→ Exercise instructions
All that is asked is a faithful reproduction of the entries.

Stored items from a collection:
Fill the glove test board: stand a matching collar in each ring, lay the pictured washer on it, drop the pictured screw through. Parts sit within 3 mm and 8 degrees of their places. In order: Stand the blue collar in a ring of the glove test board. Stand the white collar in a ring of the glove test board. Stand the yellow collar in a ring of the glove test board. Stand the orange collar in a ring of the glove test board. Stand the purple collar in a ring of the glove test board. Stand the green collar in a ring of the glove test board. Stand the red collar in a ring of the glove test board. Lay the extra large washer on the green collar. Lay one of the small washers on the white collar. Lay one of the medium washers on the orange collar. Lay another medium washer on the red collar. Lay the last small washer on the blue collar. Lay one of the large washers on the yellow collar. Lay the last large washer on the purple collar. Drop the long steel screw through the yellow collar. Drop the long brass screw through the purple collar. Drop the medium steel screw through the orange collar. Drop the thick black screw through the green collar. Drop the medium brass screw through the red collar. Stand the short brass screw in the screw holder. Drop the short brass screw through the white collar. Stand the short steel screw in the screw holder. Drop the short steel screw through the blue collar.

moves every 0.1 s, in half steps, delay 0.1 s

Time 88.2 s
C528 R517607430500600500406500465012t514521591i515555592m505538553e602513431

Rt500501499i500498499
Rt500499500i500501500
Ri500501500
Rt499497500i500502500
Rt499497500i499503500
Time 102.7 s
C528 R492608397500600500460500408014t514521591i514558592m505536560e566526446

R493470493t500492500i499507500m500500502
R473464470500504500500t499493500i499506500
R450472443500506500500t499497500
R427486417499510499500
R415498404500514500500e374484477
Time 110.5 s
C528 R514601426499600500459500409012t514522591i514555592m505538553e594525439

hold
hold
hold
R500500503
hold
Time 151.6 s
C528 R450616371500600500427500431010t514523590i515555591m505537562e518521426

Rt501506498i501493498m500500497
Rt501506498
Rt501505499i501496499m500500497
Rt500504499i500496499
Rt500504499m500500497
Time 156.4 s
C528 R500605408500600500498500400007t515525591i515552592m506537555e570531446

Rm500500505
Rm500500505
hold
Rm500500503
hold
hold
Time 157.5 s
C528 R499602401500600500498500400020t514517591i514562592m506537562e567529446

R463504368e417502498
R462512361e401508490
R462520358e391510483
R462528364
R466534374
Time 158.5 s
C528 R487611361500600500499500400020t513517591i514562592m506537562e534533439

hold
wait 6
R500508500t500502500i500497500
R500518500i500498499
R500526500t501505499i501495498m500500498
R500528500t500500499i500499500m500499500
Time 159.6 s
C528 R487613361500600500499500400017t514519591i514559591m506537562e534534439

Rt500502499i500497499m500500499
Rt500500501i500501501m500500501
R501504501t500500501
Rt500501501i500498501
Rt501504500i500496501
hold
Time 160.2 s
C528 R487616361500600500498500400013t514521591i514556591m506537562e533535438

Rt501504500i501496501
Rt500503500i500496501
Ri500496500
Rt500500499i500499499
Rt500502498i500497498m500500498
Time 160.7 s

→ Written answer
Fill the glove test board: stand a matching collar in each ring, lay the pictured washer on it, drop the pictured screw through. Parts sit within 3 mm and 8 degrees of their places. In order: Stand the blue collar in a ring of the glove test board. Stand the white collar in a ring of the glove test board. Stand the yellow collar in a ring of the glove test board. Stand the orange collar in a ring of the glove test board. Stand the purple collar in a ring of the glove test board. Stand the green collar in a ring of the glove test board. Stand the red collar in a ring of the glove test board. Lay the extra large washer on the green collar. Lay one of the small washers on the white collar. Lay one of the medium washers on the orange collar. Lay another medium washer on the red collar. Lay the last small washer on the blue collar. Lay one of the large washers on the yellow collar. Lay the last large washer on the purple collar. Drop the long steel screw through the yellow collar. Drop the long brass screw through the purple collar. Drop the medium steel screw through the orange collar. Drop the thick black screw through the green collar. Drop the medium brass screw through the red collar. Stand the short brass screw in the screw holder. Drop the short brass screw through the white collar. Stand the short steel screw in the screw holder. Drop the short steel screw through the blue collar.

moves every 0.1 s, in half steps, delay 0.1 s

Time 88.2 s
C528 R517607430500600500406500465012t514521591i515555592m505538553e602513431

Rt500501499i500498499
Rt500499500i500501500
Ri500501500
Rt499497500i500502500
Rt499497500i499503500
Time 102.7 s
C528 R492608397500600500460500408014t514521591i514558592m505536560e566526446

R493470493t500492500i499507500m500500502
R473464470500504500500t499493500i499506500
R450472443500506500500t499497500
R427486417499510499500
R415498404500514500500e374484477
Time 110.5 s
C528 R514601426499600500459500409012t514522591i514555592m505538553e594525439

hold
hold
hold
R500500503
hold
Time 151.6 s
C528 R450616371500600500427500431010t514523590i515555591m505537562e518521426

Rt501506498i501493498m500500497
Rt501506498
Rt501505499i501496499m500500497
Rt500504499i500496499
Rt500504499m500500497
Time 156.4 s
C528 R500605408500600500498500400007t515525591i515552592m506537555e570531446

Rm500500505
Rm500500505
hold
Rm500500503
hold
hold
Time 157.5 s
C528 R499602401500600500498500400020t514517591i514562592m506537562e567529446

R463504368e417502498
R462512361e401508490
R462520358e391510483
R462528364
R466534374
Time 158.5 s
C528 R487611361500600500499500400020t513517591i514562592m506537562e534533439

hold
wait 6
R500508500t500502500i500497500
R500518500i500498499
R500526500t501505499i501495498m500500498
R500528500t500500499i500499500m500499500
Time 159.6 s
C528 R487613361500600500499500400017t514519591i514559591m506537562e534534439

Rt500502499i500497499m500500499
Rt500500501i500501501m500500501
R501504501t500500501
Rt500501501i500498501
Rt501504500i500496501
hold
Time 160.2 s
C528 R487616361500600500498500400013t514521591i514556591m506537562e533535438

Rt501504500i501496501
Rt500503500i500496501
Ri500496500
Rt500500499i500499499
Rt500502498i500497498m500500498
Time 160.7 s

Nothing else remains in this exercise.